Молодые люди лежат в тени старой липы. Магическое очарование сверкающего полдня побуждает приятелей к совершенно немецкому натурфилософскому спору о природе и о том, как относится к ней человек: включен ли он в нее или противостоит ей. Может быть, само размещение друзей «под липой» должно навеять ассоциацию с названием берлинской улицы Unter der Linden («под липами»). В берлинском кружке Станкевича в философских спорах прошла студенческая юность Тургенева. Разговоры о природе, которые ведут Берсенев с Шубиным, не имеют отношения к гегельянству, которым увлекались в кружке Станкевича: известно, что гегельянство не затронуло Тургенева глубоко, он отказался от него уже в конце 1840-х во имя собственной философии природы как ледяной, грозной или равнодушной стихии, в которой затерян человек. Философию эту, лучше всего выраженную в рассказе «Поездка в Полесье» (1853), часто называют предвосхищением экзистенциализма. Зеньковский считал, что влияние Шопенгауэра на Тургенева не надо переоценивать, скорее всего Тургенев с ним отчасти конвергировал, совпадая в переживании трагизма существования, но не в представлении о слепой воле как источнике жизни.
Берсенев относится к природе с недоверием, он подозревает, что человеку мало того, что она может дать, – потребно нечто иное:
– Заметил ли ты, <…> какое странное чувство возбуждает в нас природа? Все в ней так полно, так ясно, я хочу сказать, так удовлетворено собою, и мы это понимаем и любуемся этим, и в то же время она, по крайней мере во мне, всегда возбуждает какое-то беспокойство, какую-то тревогу, даже грусть. Что это значит? Сильнее ли сознаем мы перед нею, перед ее лицом, всю нашу неполноту, нашу неясность, или же нам мало того удовлетворения, каким она довольствуется, а другого, то есть я хочу сказать, того, чего нам нужно, у нее нет? (3, 11–12).

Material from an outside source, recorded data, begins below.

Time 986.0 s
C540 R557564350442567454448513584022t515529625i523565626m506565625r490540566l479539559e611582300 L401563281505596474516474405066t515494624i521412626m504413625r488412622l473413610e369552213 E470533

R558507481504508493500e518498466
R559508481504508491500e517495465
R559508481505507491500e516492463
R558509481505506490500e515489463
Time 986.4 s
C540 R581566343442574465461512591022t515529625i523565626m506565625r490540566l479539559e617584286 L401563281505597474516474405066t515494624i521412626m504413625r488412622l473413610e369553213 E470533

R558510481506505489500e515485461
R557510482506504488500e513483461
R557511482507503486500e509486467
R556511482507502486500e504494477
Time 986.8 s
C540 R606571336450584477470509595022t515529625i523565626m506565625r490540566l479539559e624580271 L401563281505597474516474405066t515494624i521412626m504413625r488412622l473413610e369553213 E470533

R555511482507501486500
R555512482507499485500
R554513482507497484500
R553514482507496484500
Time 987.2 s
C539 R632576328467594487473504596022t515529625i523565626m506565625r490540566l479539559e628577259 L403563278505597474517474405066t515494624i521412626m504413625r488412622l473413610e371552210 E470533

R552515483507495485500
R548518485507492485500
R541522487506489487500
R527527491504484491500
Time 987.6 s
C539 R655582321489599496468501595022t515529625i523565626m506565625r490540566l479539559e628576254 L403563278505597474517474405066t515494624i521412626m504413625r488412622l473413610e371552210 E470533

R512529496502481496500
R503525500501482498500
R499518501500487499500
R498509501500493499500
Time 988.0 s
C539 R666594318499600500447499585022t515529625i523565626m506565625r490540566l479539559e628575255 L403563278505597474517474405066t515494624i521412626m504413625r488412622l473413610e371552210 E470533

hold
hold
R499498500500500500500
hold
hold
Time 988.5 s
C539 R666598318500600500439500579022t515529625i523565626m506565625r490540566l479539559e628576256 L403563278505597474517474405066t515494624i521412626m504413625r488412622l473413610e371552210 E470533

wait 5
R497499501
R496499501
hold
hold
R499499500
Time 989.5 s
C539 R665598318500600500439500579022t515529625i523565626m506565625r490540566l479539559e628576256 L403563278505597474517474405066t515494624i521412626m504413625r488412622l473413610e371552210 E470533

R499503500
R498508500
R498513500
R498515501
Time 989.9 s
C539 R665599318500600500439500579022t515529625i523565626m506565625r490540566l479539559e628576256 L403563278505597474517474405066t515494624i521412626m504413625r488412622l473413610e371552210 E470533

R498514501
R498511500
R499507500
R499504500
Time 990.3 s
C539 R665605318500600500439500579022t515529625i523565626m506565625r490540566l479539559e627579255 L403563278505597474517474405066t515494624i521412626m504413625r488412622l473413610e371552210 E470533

Берсенев, ощущающий свою неполноту, томится по духовному, высшему началу: возможно, у него, страдающего робостью и неуверенностью перед женщинами, был повод разочароваться в собственной «природности». Пребывающий в ладу с собой явный материалист Шубин призывает его играть по земным правилам: «Займи свое место в пространстве, будь телом». Ведь Шубин скульптор и называет себя «мясником», – красота для него телесна. Вдобавок его отталкивает ученый жаргон в приложении к вещам живым и прекрасным: «Да и что такое, к чему природа? Ты послушай сам: любовь… какое сильное, горячее слово! Природа… какое холодное, школьное выражение!» (3, 12). Любовь явно не разочаровала его.
В ответ Берсенев высказывает свой страх перед жизнью в выражениях, напоминающих гнетущие описания леса в «Поездке в Полесье» (1853).
– Она (природа) также грозит нам; она напоминает о страшных… да, о недоступных тайнах. Не она ли должна поглотить нас, не беспрестанно ли она поглощает нас? В ней и жизнь и смерть; и смерть в ней так же громко говорит, как и жизнь (3, 13).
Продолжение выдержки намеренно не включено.